1 files changed, 113 insertions, 29 deletions
diff --git a/drivers/gpu/drm/amd/amdgpu/amdgpu_sync.c b/drivers/gpu/drm/amd/amdgpu/amdgpu_sync.c
index 090e66a1b284..d6ae9974c952 100644
--- a/drivers/gpu/drm/amd/amdgpu/amdgpu_sync.c
+++ b/drivers/gpu/drm/amd/amdgpu/amdgpu_sync.c
@@ -135,11 +135,16 @@ static bool amdgpu_sync_add_later(struct amdgpu_sync *sync, struct dma_fence *f)
 	struct amdgpu_sync_entry *e;
 
 	hash_for_each_possible(sync->fences, e, node, f->context) {
-		if (unlikely(e->fence->context != f->context))
-			continue;
+		if (dma_fence_is_signaled(e->fence)) {
+			dma_fence_put(e->fence);
+			e->fence = dma_fence_get(f);
+			return true;
+		}
 
-		amdgpu_sync_keep_later(&e->fence, f);
-		return true;
+		if (likely(e->fence->context == f->context)) {
+			amdgpu_sync_keep_later(&e->fence, f);
+			return true;
+		}
 	}
 	return false;
 }
@@ -149,10 +154,12 @@ static bool amdgpu_sync_add_later(struct amdgpu_sync *sync, struct dma_fence *f)
  *
  * @sync: sync object to add fence to
  * @f: fence to sync to
+ * @flags: memory allocation flags to use when allocating sync entry
  *
  * Add the fence to the sync object.
  */
-int amdgpu_sync_fence(struct amdgpu_sync *sync, struct dma_fence *f)

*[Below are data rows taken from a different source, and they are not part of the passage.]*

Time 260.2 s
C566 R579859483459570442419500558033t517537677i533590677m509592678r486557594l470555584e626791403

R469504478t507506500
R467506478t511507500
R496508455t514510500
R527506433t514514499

+int amdgpu_sync_fence(struct amdgpu_sync *sync, struct dma_fence *f,
+		      gfp_t flags)
 {
 	struct amdgpu_sync_entry *e;
 
@@ -162,7 +169,7 @@ int amdgpu_sync_fence(struct amdgpu_sync *sync, struct dma_fence *f)

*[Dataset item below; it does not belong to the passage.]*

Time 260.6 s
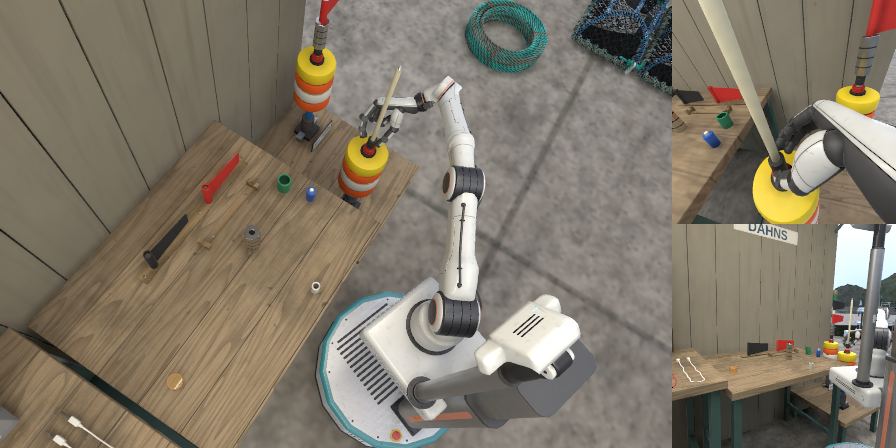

 	if (amdgpu_sync_add_later(sync, f))
 		return 0;
 
-	e = kmem_cache_alloc(amdgpu_sync_slab, GFP_KERNEL);
+	e = kmem_cache_alloc(amdgpu_sync_slab, flags);
 	if (!e)
 		return -ENOMEM;
 
@@ -191,7 +198,8 @@ static bool amdgpu_sync_test_fence(struct amdgpu_device *adev,
 
 	/* Never sync to VM updates either. */
 	if (fence_owner == AMDGPU_FENCE_OWNER_VM &&
-	    owner != AMDGPU_FENCE_OWNER_UNDEFINED)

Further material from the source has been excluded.